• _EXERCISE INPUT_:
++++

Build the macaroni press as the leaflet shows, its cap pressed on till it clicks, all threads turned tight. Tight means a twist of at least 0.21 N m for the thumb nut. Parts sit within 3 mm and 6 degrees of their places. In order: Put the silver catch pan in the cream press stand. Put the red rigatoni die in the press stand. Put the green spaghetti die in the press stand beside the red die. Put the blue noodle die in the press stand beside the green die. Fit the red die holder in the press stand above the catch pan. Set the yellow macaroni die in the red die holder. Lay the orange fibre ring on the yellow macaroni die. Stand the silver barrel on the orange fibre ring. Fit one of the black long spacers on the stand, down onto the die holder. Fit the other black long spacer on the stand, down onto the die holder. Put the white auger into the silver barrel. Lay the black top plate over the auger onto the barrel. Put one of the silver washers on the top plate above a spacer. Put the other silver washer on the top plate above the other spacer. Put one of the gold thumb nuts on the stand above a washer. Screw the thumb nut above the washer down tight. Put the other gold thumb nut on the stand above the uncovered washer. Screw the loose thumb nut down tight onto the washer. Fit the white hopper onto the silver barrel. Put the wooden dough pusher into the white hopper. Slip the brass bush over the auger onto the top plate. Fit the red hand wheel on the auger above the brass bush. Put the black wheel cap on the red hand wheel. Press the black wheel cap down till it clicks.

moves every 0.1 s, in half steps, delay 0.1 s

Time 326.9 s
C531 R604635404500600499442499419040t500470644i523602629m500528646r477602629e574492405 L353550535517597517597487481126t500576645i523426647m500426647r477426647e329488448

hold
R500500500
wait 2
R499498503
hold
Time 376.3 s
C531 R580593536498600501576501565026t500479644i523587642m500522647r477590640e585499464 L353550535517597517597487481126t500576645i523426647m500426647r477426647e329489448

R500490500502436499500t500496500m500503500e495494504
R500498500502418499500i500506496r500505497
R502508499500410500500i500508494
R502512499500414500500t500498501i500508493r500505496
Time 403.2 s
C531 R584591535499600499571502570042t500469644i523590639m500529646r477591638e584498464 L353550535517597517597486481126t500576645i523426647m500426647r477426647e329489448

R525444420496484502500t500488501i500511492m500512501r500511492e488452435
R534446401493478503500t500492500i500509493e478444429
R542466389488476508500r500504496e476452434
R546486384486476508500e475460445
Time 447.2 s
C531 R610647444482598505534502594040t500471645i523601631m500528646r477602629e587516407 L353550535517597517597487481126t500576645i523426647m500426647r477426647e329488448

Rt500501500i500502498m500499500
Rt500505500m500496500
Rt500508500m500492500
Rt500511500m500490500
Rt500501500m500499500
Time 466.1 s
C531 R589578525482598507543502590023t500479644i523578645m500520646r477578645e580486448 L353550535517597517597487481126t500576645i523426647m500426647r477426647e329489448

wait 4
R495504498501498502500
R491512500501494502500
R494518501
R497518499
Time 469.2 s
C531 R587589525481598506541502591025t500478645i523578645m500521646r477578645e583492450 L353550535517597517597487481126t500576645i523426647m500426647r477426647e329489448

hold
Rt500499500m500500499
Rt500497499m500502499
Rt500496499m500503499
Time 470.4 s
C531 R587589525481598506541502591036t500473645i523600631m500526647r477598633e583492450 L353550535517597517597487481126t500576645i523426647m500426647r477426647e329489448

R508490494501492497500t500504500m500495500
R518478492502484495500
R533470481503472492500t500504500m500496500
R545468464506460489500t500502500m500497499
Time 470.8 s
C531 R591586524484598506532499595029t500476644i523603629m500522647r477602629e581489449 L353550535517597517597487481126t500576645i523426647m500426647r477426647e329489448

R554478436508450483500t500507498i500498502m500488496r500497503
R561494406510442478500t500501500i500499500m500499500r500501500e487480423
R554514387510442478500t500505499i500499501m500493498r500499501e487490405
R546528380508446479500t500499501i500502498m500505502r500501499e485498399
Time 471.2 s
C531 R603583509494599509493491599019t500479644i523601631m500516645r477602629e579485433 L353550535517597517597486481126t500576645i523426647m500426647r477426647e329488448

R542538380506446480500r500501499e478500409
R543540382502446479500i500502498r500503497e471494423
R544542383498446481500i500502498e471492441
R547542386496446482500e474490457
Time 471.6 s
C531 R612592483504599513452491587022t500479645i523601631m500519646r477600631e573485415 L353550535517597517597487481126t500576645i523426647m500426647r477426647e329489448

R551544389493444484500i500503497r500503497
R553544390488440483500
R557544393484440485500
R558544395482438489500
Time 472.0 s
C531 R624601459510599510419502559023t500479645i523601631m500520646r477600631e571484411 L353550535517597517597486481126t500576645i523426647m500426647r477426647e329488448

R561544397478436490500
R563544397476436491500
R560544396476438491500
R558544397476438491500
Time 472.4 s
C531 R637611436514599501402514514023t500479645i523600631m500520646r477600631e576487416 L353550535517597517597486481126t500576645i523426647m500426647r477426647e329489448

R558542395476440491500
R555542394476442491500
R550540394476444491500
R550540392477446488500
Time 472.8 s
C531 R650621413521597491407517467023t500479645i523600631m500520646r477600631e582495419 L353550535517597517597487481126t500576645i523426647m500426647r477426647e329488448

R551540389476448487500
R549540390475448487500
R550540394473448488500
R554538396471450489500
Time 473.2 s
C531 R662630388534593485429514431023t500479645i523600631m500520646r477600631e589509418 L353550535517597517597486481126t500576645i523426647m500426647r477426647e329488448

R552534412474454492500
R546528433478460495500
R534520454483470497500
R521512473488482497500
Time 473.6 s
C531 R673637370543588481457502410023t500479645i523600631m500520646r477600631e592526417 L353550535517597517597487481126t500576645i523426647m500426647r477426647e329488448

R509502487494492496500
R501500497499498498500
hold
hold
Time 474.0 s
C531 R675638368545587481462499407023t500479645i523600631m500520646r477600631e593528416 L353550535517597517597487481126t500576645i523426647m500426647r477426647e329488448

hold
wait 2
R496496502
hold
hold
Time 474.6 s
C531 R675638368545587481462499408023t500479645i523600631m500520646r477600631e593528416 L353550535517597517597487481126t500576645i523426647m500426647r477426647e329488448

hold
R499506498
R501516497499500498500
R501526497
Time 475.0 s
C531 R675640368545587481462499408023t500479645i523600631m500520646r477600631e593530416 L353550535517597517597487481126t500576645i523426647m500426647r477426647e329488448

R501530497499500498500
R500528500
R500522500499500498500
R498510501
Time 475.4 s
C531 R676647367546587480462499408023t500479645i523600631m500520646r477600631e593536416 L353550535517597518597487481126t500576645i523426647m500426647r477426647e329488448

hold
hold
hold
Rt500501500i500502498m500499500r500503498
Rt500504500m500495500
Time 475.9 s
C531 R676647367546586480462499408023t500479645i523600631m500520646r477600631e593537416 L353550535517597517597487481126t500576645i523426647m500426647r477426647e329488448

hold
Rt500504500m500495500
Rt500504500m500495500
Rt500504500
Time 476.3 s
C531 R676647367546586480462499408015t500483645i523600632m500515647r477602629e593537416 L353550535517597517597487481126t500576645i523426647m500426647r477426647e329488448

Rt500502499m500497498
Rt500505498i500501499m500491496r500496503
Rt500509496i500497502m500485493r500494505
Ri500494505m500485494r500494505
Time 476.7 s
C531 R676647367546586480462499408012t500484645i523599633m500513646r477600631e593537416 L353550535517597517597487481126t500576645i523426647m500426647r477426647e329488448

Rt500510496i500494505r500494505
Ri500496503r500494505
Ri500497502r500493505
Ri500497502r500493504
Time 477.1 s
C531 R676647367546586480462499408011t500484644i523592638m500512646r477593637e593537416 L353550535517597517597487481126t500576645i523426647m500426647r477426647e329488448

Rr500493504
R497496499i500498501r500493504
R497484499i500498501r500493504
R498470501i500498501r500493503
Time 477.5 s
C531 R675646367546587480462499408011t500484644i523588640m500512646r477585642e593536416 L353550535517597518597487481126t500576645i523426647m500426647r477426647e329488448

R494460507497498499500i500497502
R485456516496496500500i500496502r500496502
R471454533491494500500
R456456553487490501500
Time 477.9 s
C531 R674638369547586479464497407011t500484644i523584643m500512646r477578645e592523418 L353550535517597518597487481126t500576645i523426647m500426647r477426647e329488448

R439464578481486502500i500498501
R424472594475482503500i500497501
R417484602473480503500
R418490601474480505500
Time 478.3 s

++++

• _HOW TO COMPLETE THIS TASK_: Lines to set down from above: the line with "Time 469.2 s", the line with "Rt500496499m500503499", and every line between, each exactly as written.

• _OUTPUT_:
Time 469.2 s
C531 R587589525481598506541502591025t500478645i523578645m500521646r477578645e583492450 L353550535517597517597487481126t500576645i523426647m500426647r477426647e329489448

hold
Rt500499500m500500499
Rt500497499m500502499
Rt500496499m500503499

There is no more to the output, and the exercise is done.